Le lieutenant-colonel adjoint paraissait très ennuyé par mon affaire et s’inquiétait pour ma carrière. Je luis dis que ce n’était pas là mon souci principal ; que ce que je craignais surtout, pour ma famille et pour moi-même, c’était la rafale de mitraillette d’un excité !... Dans un rapport joint au dossier, le colonel commandant le 3e RTA demandait que je sois mis en réforme par mesure disciplinaire parce que je n’étais " plus en mesure d’assurer tous les devoirs de mon état ", le général T. commandant la 21e DIA, pour sa part, demandait la même sanction, mais pour " faute grave contre la discipline ". Dans mes explications écrites, en date du 19 décembre 1955, je démolissais facilement les deux motifs avancés et je terminais en évoquant de façon précise les " raisons personnelles " qui étaient à l’origine de ma demande de remplacement comme juge, ajoutais-je, qui ont été exposées au colonel commandant le 3e RTA au cours de l’entrevue qui s’était déroulée sur convocation de ce dernier.

Qu’un tel dossier ait pu seulement être constitué est édifiant et en dit long sur l’état d’esprit du commandement et des autorités civiles et militaires de l’époque, vis-à-vis des exactions, tortures et crimes commis en Algérie. Je m’étais élevé contre des exécutions d’otages. Non seulement aucune sanction ne fut prise, à ma connaissance, contre les coupables dont j’avais donné plusieurs noms, mais au contraire c’est contre moi que l’affaire se retournait... Je n’ai jamais plus entendu parler du conseil d’enquête. En revanche, j’ai la preuve que le commandement et l’administration militaire, la sécurité militaire, m’ont constamment depuis, tenu sous une surveillance inadmissible. Victime de cette suspicion ignoble et pesante, de discriminations et de parti pris constants j’ai finalement quitté l’armée.

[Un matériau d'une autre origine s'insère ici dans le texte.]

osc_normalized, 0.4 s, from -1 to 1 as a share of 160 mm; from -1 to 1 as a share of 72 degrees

En 1983, dans le cadre de la loi numéro 82 1021 du 3 décembre 1982, lors d’une demande de réparation des préjudices de carrière ainsi subis, j’ai rappelé au ministre de la Défense les conditions dans lesquelles j’avais été lésé pour " être resté fidèle à l’esprit d’un officier issu de la Résistance " et comment, par des pressions diverses j’avais été amené à quitter l’armée. J’écrivais : " Ces pressions ont surtout pris de l’ampleur, au cours des événements d’Afrique du Nord, après que j’ai été amené à protester avec force auprès du colonel commandant mon régiment (3e RTA) en présence de deux autres officiers du même corps, contre des atrocités commises par des unités de l’armée française, à l’encontre de la population civile algérienne, lors des émeutes du nord Constantinois, en août 1955 (...). Je tiens à votre disposition les preuves de mes assertions et je puis apporter toutes précisions nécessaires. "

Je dois dire que M. le ministre de la Défense alors en fonction s’est montré peu curieux ; il ne m’a demandé aucune précision supplémentaire et il a simplement rejeté ma demande de réparation des préjudices subis !... Concernant donc ce qui s’est passé en Algérie au cours de la guerre, les tortures, les exactions, les crimes commis froidement, il est temps que les bouches s’ouvrent. Il y a là, une " poche de pus " enfermée dans la mémoire collective, à inciser et à vider, même si c’est douloureux. Il y va de la santé morale et physique de notre pays, de sa crédibilité dans la défense des droits de l’homme.